Various reconstituted wood panel products such as plywood (PLW), particleboard (PB), medium density fiberboard (MDF) and so on, have become increasingly popular, and are being used for manufacturing furniture, cabinets, or various building products. These products are mainly bonded with formaldehyde-based resin adhesives such as urea-formaldehyde (UF) resin, melamine-urea-formaldehyde (MUF) resin, phenol-formaldehyde (PF) resins, etc. In particular, UF resin possesses some advantages such as fast curing, good performance in the panel, water solubility and lower price. In spite of these advantages, two main disadvantages of using UF resin are formaldehyde emission (FE) from the panels and lower resistance to water. The FE of wood-based panel products has been received great attention from public as well as the wood industries since formaldehyde has been known as a toxic air contaminant. In fact, the International Agency for Research on Cancer (IARC), a part of the World Health Organization (WHO) reclassified formaldehyde as ‘carcinogenic to human (Group 1)’ from ‘probable carcinogenic to human (Group 2A)’ in June 2004. In addition, an effort to reduce energy losses in houses after the energy crisis in the 1970s subsequently resulted in an increase of air tightness of indoor environment, which accelerated the FE problem. In 1980s, the first guideline for FE was adopted in Germany (Marutzky and Margosian 1995), and its regulation has been implemented in many regions around the world such as Japan, Taiwan, and California in the United State of America.
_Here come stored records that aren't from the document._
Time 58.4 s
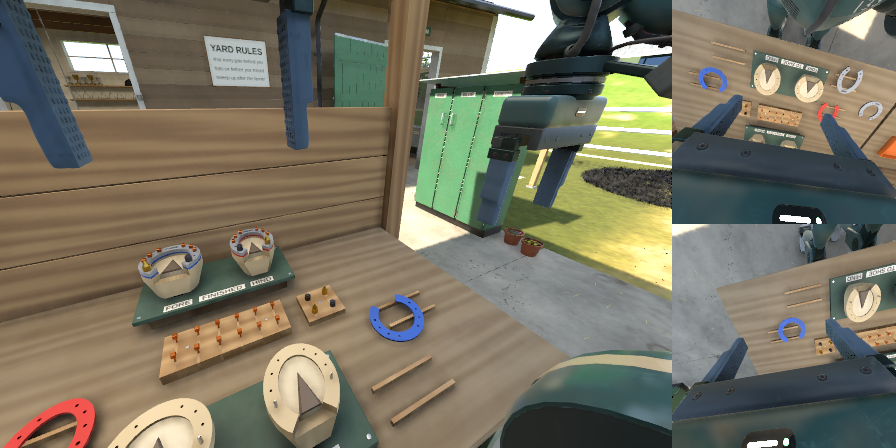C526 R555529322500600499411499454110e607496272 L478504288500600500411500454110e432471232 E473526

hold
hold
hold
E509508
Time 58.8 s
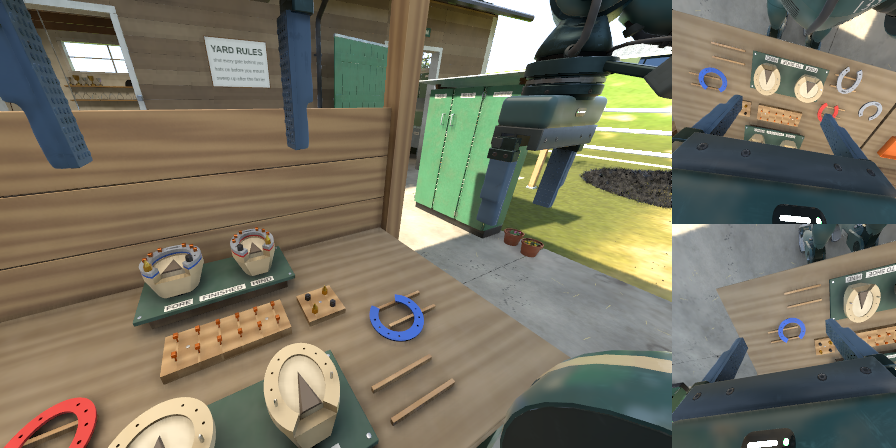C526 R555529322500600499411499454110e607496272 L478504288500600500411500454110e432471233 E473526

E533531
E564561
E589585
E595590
FE was one of the most important aspects of UF resin in the last few decades. Amino resins such as UF resin, MUF resin, etc. are mainly responsible for the formaldehyde emission resulting from wood-based composite panels bonded with them. A few excellent reviews on this matter have been published (Meyer and Hermanns 1985; Myers 1984). The susceptibility of UF resins to hydrolysis explains the formaldehyde emission of UF resins (Dunky 1998). The lack of water resistance of UF resin adhesives also limits the use of wood-based composite panels bonded with the UF resin adhesives to non-structural and interior applications.
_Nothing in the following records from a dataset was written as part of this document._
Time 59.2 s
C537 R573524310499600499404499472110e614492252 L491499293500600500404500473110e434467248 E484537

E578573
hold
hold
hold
There are many factors affecting the FE of wood panel products (Marutzky 1989). For example, many variables such as temperature, relative humidity, air exchange rate, loading ratio, etc. could affect the FE measurements of wood-based panel products (Myers and Nagaoka 1981; Myers 1983, 1984, 1985a, 1985b). Obviously, test methods such as the desiccator method, chamber method, perforator method, or gas analysis method provide different FE values for the same wood-based product (Myers 1983). The desiccator method has been widely used for the countries in the Asia-Pacific region, such as Korea, Japan, Malaysia, Indonesia, Australia, and New Zealand while the perforator method (also called extraction method) has been conventionally used in European countries. By contrast, a large chamber method is standardized in North America. Differences in details and procedures make it difficult to compare results between the methods. Thus, different test methods make it difficult for the manufacturers of wood-based composite panels to compare the FE values measured by other test methods.
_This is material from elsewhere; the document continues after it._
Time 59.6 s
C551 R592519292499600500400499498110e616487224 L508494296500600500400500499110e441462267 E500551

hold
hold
So, many different attempts have been made to compare the FE or to establish correlations between methods (Lehmann 1982; Sundin et al. 1987; Risholm-Sundman and Wallin 1999; Wiglusz et al. 2000; Risholm-Sundman et al. 2005; Que et al. 2007; Que and Furuno 2007). Lehmann (1982) reported that the large chamber test was the most reliable and accurate method and was highly correlated with a small-chamber (19 L) method. But the author pointed out that there was need for a better method of determining FE for the quality control method on a day-to-day basis due to some limitations of the chamber methods. Sundin et al. (1987) also compared four different methods of testing the FE of particleboard, and found good relationships between the methods with correlation coefficients of greater than 0.9. In order to evaluate a simpler method, Risholm-Sundman and Wallin (1999) reported correlations between different methods (flask, desiccator, emission cell) and 1 m3 chamber method with the best correlation between the emission cell method and the 1 m3 chamber method. The authors also mentioned that the conditioning time should be maintained in a standardized way to obtain comparable results. Wiglusz et al. (2000) reported a significant variation in the FE measurements between laboratories, and concluded that the inter-laboratory bias was due to heterogeneities of chamber conditions such as volume, materials, sampling air, etc. Risholm-Sundman et al. (2005) reported that the variations between measured results were due to specific differences in test conditions. Bulian et al. (2003) also reported that the lack of certified reference material made it difficult to establish an inter-calibration between test methods.

Comparing six different test methods such as chamber (EN 717-1), gas analysis (EN 717-2), flask (EN 717-3), perforator (EN 120), desiccator (JIS A 1460), and small chamber (JIS A 1901), Risholm-Sundman et al. (2005) also pointed out the need for a harmonized testing method through an effort in the International Standardization Organization (ISO) activity. Que and Furuno (2007) established a correlation between the 24-hour desiccator and the large chamber (28.4 m3) method, and confirmed that the formaldehyde concentrations of the chamber under conditions that simulated a mobile home environment were quite closely related to real formaldehyde levels.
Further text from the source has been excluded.